ThredUp CEO: It Will Be a While Before Shoppers Splurge Again

ThredUP

Amid revenue declines, ThredUp is not anticipating the financial pressure that consumers are feeling let up any time soon.

The online consignment and thrift store shared in its second-quarter 2024 earnings results Monday (Aug. 5) that it saw a 4% decline in total revenue year over year, with U.S. revenue remaining flat and European revenue plummeting by 18%.

“We expect the consumer environment to remain challenging until consumers begin to feel the benefits of … lower interest rates and ongoing job stability and wage gains,” CEO and co-founder James Reinhart said on a call with analysts. “We agree with soft landing commentary for the broader economy, but remember, landings are not the same as takeoff.
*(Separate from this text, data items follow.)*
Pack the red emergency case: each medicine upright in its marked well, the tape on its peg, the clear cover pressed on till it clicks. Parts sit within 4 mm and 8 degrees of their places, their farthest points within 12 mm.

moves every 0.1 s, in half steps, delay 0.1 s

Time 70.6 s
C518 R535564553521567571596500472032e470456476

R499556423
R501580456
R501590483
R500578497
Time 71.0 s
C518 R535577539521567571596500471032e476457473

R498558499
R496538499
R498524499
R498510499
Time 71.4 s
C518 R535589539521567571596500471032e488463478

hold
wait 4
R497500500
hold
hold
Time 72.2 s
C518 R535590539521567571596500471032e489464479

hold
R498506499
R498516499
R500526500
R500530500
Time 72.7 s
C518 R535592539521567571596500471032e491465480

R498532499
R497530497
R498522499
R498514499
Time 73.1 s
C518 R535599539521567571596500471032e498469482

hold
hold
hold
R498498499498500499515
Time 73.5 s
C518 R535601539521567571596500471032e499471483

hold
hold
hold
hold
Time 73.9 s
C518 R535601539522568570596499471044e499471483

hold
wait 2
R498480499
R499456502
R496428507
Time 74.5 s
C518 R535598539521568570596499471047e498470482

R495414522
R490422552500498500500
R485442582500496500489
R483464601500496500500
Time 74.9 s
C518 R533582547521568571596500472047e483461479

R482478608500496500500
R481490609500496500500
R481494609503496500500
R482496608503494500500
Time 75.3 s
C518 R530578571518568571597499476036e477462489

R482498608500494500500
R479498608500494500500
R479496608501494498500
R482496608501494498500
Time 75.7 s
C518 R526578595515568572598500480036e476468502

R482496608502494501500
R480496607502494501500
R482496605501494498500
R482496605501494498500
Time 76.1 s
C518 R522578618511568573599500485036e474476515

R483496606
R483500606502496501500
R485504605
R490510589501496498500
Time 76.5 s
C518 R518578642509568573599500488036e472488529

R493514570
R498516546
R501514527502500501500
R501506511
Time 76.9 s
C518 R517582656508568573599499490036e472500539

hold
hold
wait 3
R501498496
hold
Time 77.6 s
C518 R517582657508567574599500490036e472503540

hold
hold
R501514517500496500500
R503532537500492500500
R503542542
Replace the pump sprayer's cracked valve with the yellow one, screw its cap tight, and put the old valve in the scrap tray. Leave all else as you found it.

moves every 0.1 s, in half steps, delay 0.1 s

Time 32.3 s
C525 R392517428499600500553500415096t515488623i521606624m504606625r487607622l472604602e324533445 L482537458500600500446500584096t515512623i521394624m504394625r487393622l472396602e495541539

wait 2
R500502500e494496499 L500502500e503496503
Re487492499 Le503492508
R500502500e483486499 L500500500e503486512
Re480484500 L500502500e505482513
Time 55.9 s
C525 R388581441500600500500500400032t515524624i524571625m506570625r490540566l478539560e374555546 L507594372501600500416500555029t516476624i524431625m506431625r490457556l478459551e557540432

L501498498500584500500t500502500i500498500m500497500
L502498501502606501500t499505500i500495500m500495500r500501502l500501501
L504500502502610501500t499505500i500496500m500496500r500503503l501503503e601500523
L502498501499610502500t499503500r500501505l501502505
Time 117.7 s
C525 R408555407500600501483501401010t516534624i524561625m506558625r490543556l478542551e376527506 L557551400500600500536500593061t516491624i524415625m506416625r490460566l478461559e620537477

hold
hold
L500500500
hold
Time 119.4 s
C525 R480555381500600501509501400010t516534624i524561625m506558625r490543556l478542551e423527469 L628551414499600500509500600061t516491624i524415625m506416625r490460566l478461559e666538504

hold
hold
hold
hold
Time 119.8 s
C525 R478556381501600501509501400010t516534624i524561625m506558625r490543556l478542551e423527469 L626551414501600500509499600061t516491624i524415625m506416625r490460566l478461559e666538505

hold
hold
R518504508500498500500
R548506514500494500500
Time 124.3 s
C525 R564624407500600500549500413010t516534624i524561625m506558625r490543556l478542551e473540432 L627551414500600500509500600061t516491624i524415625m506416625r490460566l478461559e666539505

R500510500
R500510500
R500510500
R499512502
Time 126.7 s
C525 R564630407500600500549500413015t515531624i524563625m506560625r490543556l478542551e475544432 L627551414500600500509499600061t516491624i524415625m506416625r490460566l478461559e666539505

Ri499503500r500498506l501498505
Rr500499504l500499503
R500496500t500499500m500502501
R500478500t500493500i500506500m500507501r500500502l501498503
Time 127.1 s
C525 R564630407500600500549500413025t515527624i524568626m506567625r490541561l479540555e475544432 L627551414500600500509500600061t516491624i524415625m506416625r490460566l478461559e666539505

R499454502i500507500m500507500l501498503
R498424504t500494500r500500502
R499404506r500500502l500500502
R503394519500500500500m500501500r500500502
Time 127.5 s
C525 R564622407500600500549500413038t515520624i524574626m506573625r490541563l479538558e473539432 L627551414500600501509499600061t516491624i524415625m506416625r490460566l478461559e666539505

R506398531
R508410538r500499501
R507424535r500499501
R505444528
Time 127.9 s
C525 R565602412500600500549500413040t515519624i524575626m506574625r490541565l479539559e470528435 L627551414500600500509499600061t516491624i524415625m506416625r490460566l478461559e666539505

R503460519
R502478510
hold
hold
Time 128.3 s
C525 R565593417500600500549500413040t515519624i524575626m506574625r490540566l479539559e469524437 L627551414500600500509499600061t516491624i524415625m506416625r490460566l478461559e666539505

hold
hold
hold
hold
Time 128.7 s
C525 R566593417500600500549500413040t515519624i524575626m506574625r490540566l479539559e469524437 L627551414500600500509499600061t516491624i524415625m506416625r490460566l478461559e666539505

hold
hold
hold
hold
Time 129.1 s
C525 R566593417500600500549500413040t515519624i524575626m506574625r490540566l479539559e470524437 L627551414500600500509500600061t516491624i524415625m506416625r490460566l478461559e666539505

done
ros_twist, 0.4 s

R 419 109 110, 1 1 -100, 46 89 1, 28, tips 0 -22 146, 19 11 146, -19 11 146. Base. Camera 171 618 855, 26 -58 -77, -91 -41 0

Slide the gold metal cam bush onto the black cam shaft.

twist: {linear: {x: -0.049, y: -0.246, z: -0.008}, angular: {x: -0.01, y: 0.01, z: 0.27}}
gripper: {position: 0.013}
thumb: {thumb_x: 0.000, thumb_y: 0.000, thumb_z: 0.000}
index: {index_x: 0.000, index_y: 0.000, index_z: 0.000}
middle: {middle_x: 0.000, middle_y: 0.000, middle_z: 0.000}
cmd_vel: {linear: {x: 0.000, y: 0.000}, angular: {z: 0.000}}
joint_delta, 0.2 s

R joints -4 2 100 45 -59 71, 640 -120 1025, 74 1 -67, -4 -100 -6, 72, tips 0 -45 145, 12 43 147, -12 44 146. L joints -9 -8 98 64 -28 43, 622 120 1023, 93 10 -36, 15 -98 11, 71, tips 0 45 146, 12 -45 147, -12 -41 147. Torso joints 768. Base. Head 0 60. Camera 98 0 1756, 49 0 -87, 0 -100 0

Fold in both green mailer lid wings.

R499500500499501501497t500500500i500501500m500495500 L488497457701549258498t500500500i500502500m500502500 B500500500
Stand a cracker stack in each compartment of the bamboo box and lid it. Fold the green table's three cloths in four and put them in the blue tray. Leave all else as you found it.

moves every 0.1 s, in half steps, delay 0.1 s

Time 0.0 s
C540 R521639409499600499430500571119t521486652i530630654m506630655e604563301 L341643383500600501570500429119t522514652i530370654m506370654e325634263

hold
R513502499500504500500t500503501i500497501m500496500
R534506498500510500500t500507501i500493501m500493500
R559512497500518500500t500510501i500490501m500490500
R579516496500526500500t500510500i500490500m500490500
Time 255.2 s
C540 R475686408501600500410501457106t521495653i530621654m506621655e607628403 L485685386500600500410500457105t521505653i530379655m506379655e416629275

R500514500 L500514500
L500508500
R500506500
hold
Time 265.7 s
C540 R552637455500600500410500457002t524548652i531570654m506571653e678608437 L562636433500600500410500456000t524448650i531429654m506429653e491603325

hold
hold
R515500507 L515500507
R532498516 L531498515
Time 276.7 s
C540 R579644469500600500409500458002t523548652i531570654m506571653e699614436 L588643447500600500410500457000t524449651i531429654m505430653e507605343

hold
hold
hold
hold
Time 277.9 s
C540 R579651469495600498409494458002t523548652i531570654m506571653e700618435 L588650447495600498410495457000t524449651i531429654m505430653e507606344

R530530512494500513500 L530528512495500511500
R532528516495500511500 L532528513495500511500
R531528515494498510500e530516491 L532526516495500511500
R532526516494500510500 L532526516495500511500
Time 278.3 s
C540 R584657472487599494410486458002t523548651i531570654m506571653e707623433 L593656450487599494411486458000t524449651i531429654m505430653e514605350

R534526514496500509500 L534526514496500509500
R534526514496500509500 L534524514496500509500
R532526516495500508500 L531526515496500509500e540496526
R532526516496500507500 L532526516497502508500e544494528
We think it will take several quarters for consumers, especially our core customers, to feel the benefits of interest rates coming down and for overall sentiment to improve.”

Consumers are cutting back. The February/March installment of the PYMNTS Intelligence “New Reality Check: The Paycheck-to-Paycheck Report” showed that 60% of shoppers have reduced nonessential retail purchases due to rising prices.

Still, when shoppers splurge, they do so on clothing. The Nonessential Spending Deep Dive Edition” of the series found that for the 70% of retail shoppers who buy “nice-to-have” items at least some of the time, the most common such indulgence is clothing.

The Rocky Road

The company’s European operations have been particularly problematic, with revenue in the region falling by 18% year over year. Reinhart highlighted on the call that despite investments and efforts to transition to a consignment model, the European business faced persistent challenges. The company will divest its Remix business, acknowledging that a long-term turnaround in Europe may not be feasible under current conditions.

In the U.S., ThredUp experimented with new customer acquisition and promotional strategies aimed at increasing the lifetime value of customers. However, these initiatives did not perform as expected. The company spent less on marketing and adjusted its new customer offer structure, only to find that it acquired 90,000 fewer customers, which impacted potential repeat purchases.

“We estimate this was an approximate $3 million negative net impact to Q2,” Reinhart said on the call.

Additionally, Reinhart noted, ThredUp’s efforts to optimize pricing and promotions since mid-2022 have resulted in mixed outcomes. While the company achieved margin gains, the strategies implemented in the second quarter did not generate the anticipated buyer engagement and sales incrementality.

“The downside is that we did not see sufficient buyer incrementality, given what we believe is just a muted overall demand environment,” he said.

These challenges coupled with aggressive promotional tactics led to a situation where revenue flow-through was reduced, and summer demand was prematurely pulled forward.

The AI Boost

ThredUp is turning to artificial intelligence to bring sales back. Monday’s launch of AI-powered search features aims to enhance the shopping experience through improved personalization. These tools, designed to refine search results and offer style recommendations, cater to growing consumer demand for convenience and tailored experiences.

The PYMNTS Intelligence study “The Online Features Driving Consumers to Shop With Brands, Retailers or Marketplaces” found that ease of navigation is a key factor influencing the choice of eCommerce merchant for 40% of online shoppers.

Overall, consumers are buying secondhand apparel more amid ongoing financial challenges. The PYMNTS Intelligence report “Consumer Inflation Sentiment Report: Consumers Shop Secondhand Stores as Often as Other Retail” revealed that 43% of those surveyed had bought a secondhand product in 2023. Among those, clothing and accessories purchases were more common than any other retail category.